Romansa Imaginer

Muhammad Arief Rahman
Chapter #22

Touch Your Heart

Mana yang lebih baik bagimu? Menolak agar hati senantiasa tenang, tenteram apa adanya. Atau menerima, tapi jiwa memberontak tak sudi atas apa yang sudah tiada.

Maukah kau mengetahui satu hal yang bisa menjadikanmu memilih tanpa kemelut resah dan gelisah? Setiap pilihan pasti mempunyai konsekuensinya masing-masing. Bersyukurlah kau diberi kesempatan untuk menentukan suatu pilihan. Sebab bukan hanya kau yang merasakan pedih dilema, bahkan ada yang lebih menyakitkan ketimbang kita. Kalaupun demikian, sadarilah.

Andaikata para satwa boleh memilih habitatnya sesuka hati, boleh jadi tak akan ada yang sudi tinggal di bumi. Hidup berdampingan dengan manusia yang tak pernah merasa puas, penuh akan ambisi. Dengan segenap kemajuan teknologi, mereka hancurkan apa yang ada secara tidak manusiawi.

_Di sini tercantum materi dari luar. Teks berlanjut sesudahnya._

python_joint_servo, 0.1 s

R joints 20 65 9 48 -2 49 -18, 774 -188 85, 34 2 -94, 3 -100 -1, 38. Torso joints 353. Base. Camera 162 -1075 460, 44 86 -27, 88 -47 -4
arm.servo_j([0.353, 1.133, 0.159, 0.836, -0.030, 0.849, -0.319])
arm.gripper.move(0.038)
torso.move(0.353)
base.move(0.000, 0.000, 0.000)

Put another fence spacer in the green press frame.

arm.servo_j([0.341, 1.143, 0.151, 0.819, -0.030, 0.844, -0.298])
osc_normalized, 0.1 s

Yang pasti, perlu kau ketahui bahwa selama masih ada harapan pada kedua pilihan tersebut, serahkan semuanya pada nurani. Biarlah ia yang membimbing secara perlahan. Tak usah risau, janganlah galau.

* * * * * * * * * *

Setelah melakukan yang terbaik pun, harus siap dengan keadaan yang tak kenal ampun. Meskipun ketelitian dan kejelian pikiran telah dikerahkan, jangan serta merta kaget dengan takdir Tuhan.

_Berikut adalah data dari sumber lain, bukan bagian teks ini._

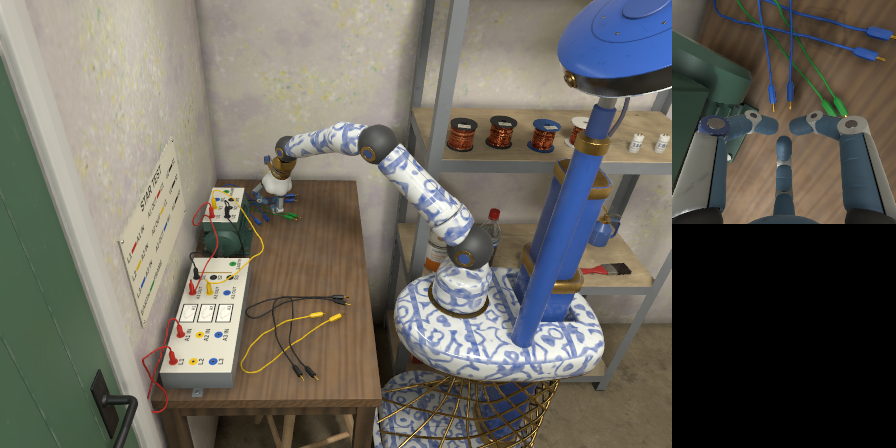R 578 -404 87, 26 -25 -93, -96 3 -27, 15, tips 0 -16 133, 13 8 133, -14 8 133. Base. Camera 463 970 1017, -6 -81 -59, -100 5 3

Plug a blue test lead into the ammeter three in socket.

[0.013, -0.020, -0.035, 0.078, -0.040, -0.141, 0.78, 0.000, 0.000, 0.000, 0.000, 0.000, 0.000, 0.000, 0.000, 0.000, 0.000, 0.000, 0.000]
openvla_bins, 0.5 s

Jika demikian, lantas kau mau apa? Mengatakan tuhan amat kejam lalu membencinya dengan segenap luka dan lara? Ketahuilah! Ini keputusan terbaik yang ditentukan oleh sang empunya alam semesta, termasuk kita. Berbaik sangkalah! Karena dengan ini semua, ketabahan dan kesabaran dapat tercipta. Lalu dapat menyadari, betapa kecil dan lemahnya kita saat berada di hadapan–Nya.

* * * * * * * * * *

"Apakah aku pantas menjadi dokter?" Kalimat itulah yang pertama kali keluar dari mulut Dean, bersamaan dengan air mata yang perlahan mulai luruh.

Kalisha yang sudah kehabisan air matanya hanya terdiam, seolah tak mau percaya dengan kenyataan yang ada. Tidak, dirinya tak boleh pingsan untuk saat ini. Karena jikalau boleh, ia ingin tak sadarkan diri selamanya saja, agar bisa bersama dan berjumpa lagi dengannya.

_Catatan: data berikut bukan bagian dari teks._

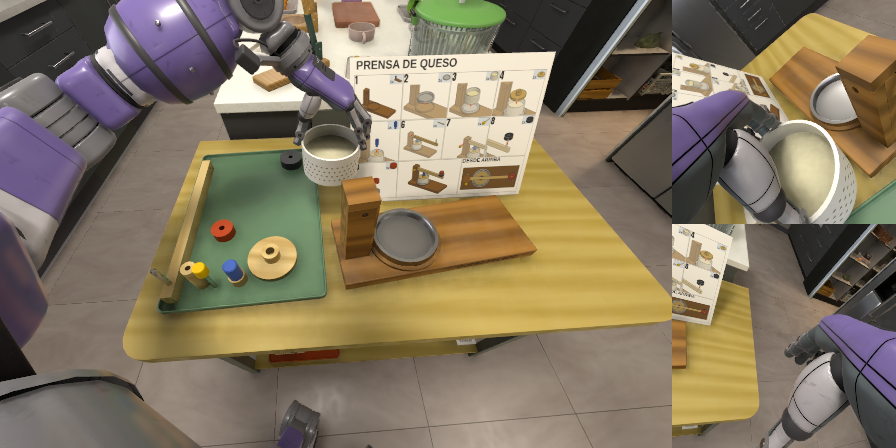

Pandhu pun hanya mengusap wajahnya yang terlihat kuyu. Menyesal kenapa tidak bisa sedikit saja lebih cepat untuk tiba di lokasi kejadian saat itu. Andai saja waktu dapat diputar balik, sayangnya tidak. Mustahil dilakukan.

Sebelumnya Bagas ingat dan tahu kalau tempat kesukaan Dean sejak kecil adalah meriam bagian atas yang menghadap langsung ke arah pantai di benteng itu. Sesegera mungkin ia memerintahkan seluruh pasukan tuksedo hitamnya untuk pergi ke sana dan melindungi kedua sahabatnya. Sempat terjadi baku tembak. Namun pasukan tuksedo hitam unggul dalam kualitas maupun kuantitas. Para pembunuh bayaran yang dikirim itu segera mundur.

Sebenarnya saat Bagas dan Pandhu bersitegang di kafe, itu hanyalah akal-akalan mereka saja. Hanya artifisial dan hipokrit yang amat sederhana. Bagas merasakan sesuatu yang pelik dan segera menyadari bahwa sejak dari tadi sudah banyak personel yang menguntitdanmembuntutinya. Maka pada saat seorang waitrees memberikan bill of fare, Bagas mendapatkan ide cemerlang itu.

Pura-pura saking kalap dirinya, lantas mencoret-coret kertas menu tersebut. Padahal itu isyarat penting buat Pandhu agar lekas pergi sedangkan Bagas akan memancing para penguntit itu sendiri. Dia juga sengaja meninggalkan handphonenya yang berisi rekaman bukti di atas meja supaya Pandhu bisa membawanya.